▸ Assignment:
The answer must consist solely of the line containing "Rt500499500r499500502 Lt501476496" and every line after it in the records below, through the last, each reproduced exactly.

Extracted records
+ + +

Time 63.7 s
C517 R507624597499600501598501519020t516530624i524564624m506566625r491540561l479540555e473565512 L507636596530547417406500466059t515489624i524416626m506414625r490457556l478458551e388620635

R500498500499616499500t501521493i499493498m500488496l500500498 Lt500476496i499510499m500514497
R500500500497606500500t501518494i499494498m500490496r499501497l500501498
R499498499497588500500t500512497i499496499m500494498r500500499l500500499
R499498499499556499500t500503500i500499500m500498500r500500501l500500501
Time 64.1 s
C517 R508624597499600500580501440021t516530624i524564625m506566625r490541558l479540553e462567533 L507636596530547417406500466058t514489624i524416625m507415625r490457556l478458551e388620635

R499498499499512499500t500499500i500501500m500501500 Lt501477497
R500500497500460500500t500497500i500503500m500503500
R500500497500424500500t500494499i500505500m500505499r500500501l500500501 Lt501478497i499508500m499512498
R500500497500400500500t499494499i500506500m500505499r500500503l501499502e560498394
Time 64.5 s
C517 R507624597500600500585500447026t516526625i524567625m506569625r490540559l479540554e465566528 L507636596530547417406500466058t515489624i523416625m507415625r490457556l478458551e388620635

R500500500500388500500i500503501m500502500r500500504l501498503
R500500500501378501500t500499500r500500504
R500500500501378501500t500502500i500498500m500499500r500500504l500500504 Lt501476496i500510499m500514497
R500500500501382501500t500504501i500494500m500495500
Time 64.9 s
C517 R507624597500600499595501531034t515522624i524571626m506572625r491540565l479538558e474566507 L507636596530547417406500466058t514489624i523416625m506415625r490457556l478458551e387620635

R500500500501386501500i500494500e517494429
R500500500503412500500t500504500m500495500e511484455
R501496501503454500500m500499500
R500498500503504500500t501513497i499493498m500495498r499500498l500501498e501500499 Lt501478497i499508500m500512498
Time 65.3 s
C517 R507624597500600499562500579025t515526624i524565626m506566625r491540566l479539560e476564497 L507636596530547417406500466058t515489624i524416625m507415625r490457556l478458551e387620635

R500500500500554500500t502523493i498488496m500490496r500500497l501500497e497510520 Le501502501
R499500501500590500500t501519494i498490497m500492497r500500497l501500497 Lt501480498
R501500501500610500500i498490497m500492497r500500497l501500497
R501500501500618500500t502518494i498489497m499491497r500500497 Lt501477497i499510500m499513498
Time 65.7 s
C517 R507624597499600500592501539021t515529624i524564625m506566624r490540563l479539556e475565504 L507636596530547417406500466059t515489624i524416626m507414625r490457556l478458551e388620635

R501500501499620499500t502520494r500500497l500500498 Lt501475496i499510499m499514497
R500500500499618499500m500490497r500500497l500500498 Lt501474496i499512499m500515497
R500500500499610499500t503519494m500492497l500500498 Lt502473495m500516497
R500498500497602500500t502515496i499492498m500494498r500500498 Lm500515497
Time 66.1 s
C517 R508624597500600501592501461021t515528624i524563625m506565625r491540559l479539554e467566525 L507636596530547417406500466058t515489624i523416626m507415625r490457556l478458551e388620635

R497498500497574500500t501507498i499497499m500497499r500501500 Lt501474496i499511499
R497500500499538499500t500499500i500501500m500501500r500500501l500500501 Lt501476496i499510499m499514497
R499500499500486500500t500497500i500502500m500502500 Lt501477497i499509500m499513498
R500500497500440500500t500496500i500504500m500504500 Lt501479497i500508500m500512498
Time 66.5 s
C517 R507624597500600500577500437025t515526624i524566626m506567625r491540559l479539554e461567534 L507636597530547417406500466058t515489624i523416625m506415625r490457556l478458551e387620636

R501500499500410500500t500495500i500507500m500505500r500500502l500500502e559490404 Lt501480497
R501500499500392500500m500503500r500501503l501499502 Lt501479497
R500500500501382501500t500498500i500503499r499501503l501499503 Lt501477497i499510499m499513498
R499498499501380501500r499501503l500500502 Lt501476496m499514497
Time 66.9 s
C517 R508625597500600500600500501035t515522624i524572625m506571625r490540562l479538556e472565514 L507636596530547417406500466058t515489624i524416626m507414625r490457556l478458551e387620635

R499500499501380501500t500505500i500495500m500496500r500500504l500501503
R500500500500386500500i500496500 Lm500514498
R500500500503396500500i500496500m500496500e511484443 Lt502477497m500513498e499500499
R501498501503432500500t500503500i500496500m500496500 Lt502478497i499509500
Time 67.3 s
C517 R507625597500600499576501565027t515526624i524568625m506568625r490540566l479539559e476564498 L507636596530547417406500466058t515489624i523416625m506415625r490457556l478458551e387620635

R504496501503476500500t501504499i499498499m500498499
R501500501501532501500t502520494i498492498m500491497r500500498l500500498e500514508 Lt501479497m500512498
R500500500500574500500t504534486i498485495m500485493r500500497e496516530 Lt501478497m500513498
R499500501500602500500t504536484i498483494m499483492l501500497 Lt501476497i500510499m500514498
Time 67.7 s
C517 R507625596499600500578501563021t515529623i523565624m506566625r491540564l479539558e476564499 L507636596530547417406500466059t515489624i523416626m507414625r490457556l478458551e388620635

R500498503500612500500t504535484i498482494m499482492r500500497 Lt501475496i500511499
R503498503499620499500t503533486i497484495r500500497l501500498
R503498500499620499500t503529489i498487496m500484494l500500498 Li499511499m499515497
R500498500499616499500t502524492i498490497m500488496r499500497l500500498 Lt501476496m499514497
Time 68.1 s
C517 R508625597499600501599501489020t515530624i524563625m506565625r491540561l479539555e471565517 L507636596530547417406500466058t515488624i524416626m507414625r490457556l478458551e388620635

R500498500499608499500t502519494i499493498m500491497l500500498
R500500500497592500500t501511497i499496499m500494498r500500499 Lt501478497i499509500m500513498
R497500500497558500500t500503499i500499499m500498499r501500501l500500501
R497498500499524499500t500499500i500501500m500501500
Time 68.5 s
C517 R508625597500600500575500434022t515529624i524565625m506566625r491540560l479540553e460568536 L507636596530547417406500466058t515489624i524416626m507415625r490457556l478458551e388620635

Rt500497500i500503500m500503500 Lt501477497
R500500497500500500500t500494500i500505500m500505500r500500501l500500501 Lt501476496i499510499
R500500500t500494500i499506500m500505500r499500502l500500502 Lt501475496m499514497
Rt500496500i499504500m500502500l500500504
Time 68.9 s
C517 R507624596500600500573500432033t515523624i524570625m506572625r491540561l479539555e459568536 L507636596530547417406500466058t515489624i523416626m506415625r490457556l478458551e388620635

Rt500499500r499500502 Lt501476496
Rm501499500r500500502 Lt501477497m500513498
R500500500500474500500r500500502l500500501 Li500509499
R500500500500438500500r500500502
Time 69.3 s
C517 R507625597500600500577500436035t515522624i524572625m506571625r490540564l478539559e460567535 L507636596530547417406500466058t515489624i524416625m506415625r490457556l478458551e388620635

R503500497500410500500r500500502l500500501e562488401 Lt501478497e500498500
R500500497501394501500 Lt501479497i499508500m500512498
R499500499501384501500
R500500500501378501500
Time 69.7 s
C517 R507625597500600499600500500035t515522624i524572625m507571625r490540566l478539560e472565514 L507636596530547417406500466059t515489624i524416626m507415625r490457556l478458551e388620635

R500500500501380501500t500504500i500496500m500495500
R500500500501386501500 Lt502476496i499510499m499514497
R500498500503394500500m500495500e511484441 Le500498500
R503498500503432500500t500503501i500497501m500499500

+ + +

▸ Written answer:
Rt500499500r499500502 Lt501476496
Rm501499500r500500502 Lt501477497m500513498
R500500500500474500500r500500502l500500501 Li500509499
R500500500500438500500r500500502
Time 69.3 s
C517 R507625597500600500577500436035t515522624i524572625m506571625r490540564l478539559e460567535 L507636596530547417406500466058t515489624i524416625m506415625r490457556l478458551e388620635

R503500497500410500500r500500502l500500501e562488401 Lt501478497e500498500
R500500497501394501500 Lt501479497i499508500m500512498
R499500499501384501500
R500500500501378501500
Time 69.7 s
C517 R507625597500600499600500500035t515522624i524572625m507571625r490540566l478539560e472565514 L507636596530547417406500466059t515489624i524416626m507415625r490457556l478458551e388620635

R500500500501380501500t500504500i500496500m500495500
R500500500501386501500 Lt502476496i499510499m499514497
R500498500503394500500m500495500e511484441 Le500498500
R503498500503432500500t500503501i500497501m500499500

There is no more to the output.